Gina and I followed Sam over, looking sidelong at each other—we were hoping to get in on the action, whatever that might be. No one stopped us.

Inside, near the control panel with the steering wheel, a TV jutting out from the wall was playing CNN. We hung behind Sam and the crewmen and craned our necks.

It was live footage of the airport in Tortola, according to the news ticker. Very crowded: people hurried along pulling their roller bags, hefting their suitcases, pink-faced from the strain of
hefting their duffel bags. Disorder seemed to reign, and the reporter’s voice was barely audible. Then the scene changed: the ferry dock, also Tortola. I recognized it, since I’d been there less than a week before. Two ferries were docked at once, full of people; crowds were still pressing to get on them, crew pushing them away.

Then there was a reporter talking, a woman who stood on the quay with strands from her mound of polished yellow hair blowing across her face. She had a British accent, not unlike Ellis’s—and for all I knew, equally fake.

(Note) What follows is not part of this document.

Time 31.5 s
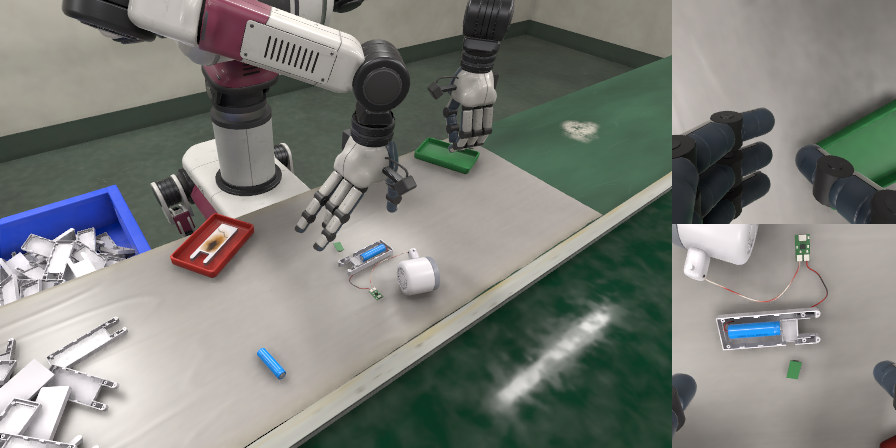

“. . . tourists descending on the island in numbers that have simply never been seen before,” I caught. “Every single hotel room on Virgin Gorda is full to capacity, according to the reports we’re getting, and frankly no one knows where the rest of the arriving crowds will be accommodated. Some are based here on Tortola, of course, where hotels rooms are also overbooked . . . .”

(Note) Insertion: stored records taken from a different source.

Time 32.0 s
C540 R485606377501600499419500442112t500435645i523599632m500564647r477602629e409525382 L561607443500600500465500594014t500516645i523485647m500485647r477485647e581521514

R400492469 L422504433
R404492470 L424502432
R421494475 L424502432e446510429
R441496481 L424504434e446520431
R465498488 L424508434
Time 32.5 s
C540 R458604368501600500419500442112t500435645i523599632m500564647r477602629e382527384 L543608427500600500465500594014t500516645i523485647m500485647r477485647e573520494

“Feculent shite,” said Ellis.

“It’s happening,” I said, and my throat closed gaggingly.

“Shhh,”
Gina hissed.

“. . . these are not all your friendly neighborhood scuba enthusiasts and beachgoers, which these tiny islands in the British Caribbean have depended on for decades,” said the reporter. “No, many of them apparently have a very
different
reason for visiting this tropical getaway.”

A man was talking, a microphone held up in front of his angry, slightly sweaty face; his backpack bobbed behind his head.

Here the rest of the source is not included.